Sob esta perspectiva, as crenças jurídicas, como em geral ocorre com as demais, não precisam ser, necessariamente, incorporadas pelas pessoas para cumprirem o seu papel auxiliar nas relações sociais. Basta, com efeito, a crença na crença: vale dizer ainda que a maioria das pessoas não acredite que o juiz seja realmente imparcial, o fato de se afirmar que a maioria das pessoas acredita nisso é suficiente para que o mecanismo de dominância funcione.

Dessa forma, a norma jurídica, apesar de condicionada por fatores que independem da vontade humana (as forças produtivas e as lutas de classe) e apesar de aparentar, em razão de sua reificação, uma independência em relação a essa vontade, é, em parte, produto de opções tomadas por homens concretos, que formam a comunidade jurídica. Tal comunidade não é integrada, apenas, por profissionais do direito, mas também por legisladores, técnicos, formadores de opinião, jornalistas etc.

Assim, a comunidade jurídica é formada por dois grupos bastante distintos: o da ciência do Direito, que se preocupa em decidir o que pode ou não ser considerado como verdadeiro e o da tecnologia jurídica, que se preocupa com a retórica da verdade.
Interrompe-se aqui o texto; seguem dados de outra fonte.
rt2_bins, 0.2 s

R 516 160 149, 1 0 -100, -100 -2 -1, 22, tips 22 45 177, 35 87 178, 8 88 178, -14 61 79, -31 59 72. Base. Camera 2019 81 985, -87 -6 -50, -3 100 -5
Sob esta ótica, o condicionamento da norma jurídica pelas evoluções da luta de classes e pelo estágio de desenvolvimento das forças produtivas é a questão básica da ciência do direito, assim como as razões pelas quais os homens, em cada momento histórico, fazem o que fazem com seus corpos, em decorrência de padrões juridicizados que incorporam ao seu cotidiano. Por outro lado, a tecnologia jurídica tem como principal objeto o conjunto das interpretações comportadas pela norma jurídica em vigor. A tecnologia é o nível ideológico do conhecimento jurídico. Esses dois níveis se relacionam de maneira simbiótica e são instrumentos significativos na manutenção do poder.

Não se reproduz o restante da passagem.